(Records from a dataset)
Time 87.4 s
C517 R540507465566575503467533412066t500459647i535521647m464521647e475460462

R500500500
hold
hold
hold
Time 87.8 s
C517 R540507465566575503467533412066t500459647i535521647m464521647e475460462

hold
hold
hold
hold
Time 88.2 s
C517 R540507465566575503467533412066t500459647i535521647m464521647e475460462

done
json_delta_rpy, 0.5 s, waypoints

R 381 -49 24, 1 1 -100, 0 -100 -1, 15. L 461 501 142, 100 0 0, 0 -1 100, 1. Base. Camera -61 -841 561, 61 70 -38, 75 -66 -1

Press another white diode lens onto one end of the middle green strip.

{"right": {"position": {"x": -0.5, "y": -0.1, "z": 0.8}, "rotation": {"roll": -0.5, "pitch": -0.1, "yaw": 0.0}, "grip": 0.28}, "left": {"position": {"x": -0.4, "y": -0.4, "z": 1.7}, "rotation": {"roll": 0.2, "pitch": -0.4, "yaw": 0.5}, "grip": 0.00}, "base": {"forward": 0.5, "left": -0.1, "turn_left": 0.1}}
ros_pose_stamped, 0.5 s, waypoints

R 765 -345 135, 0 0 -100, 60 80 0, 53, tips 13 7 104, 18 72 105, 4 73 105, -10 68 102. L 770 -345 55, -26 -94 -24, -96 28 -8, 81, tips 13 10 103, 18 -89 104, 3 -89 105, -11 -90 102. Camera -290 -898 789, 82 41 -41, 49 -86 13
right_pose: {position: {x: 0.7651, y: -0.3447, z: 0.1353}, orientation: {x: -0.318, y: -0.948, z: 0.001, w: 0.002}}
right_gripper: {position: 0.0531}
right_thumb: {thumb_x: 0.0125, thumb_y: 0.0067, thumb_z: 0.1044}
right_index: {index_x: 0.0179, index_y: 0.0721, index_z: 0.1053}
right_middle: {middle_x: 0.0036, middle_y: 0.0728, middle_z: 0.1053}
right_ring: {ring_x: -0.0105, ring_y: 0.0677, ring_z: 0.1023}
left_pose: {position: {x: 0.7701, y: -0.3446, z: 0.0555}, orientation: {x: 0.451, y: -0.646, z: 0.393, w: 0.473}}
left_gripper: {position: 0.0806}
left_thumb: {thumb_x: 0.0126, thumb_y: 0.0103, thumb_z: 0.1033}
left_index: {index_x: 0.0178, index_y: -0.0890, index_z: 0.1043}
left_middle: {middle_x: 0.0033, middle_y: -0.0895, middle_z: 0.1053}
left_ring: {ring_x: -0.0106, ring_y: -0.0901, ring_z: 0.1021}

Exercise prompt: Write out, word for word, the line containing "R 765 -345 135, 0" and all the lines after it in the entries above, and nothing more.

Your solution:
R 765 -345 135, 0 0 -100, 60 80 0, 53, tips 13 7 104, 18 72 105, 4 73 105, -10 68 102. L 770 -345 55, -26 -94 -24, -96 28 -8, 81, tips 13 10 103, 18 -89 104, 3 -89 105, -11 -90 102. Camera -290 -898 789, 82 41 -41, 49 -86 13
right_pose: {position: {x: 0.7651, y: -0.3447, z: 0.1353}, orientation: {x: -0.318, y: -0.948, z: 0.001, w: 0.002}}
right_gripper: {position: 0.0531}
right_thumb: {thumb_x: 0.0125, thumb_y: 0.0067, thumb_z: 0.1044}
right_index: {index_x: 0.0179, index_y: 0.0721, index_z: 0.1053}
right_middle: {middle_x: 0.0036, middle_y: 0.0728, middle_z: 0.1053}
right_ring: {ring_x: -0.0105, ring_y: 0.0677, ring_z: 0.1023}
left_pose: {position: {x: 0.7701, y: -0.3446, z: 0.0555}, orientation: {x: 0.451, y: -0.646, z: 0.393, w: 0.473}}
left_gripper: {position: 0.0806}
left_thumb: {thumb_x: 0.0126, thumb_y: 0.0103, thumb_z: 0.1033}
left_index: {index_x: 0.0178, index_y: -0.0890, index_z: 0.1043}
left_middle: {middle_x: 0.0033, middle_y: -0.0895, middle_z: 0.1053}
left_ring: {ring_x: -0.0106, ring_y: -0.0901, ring_z: 0.1021}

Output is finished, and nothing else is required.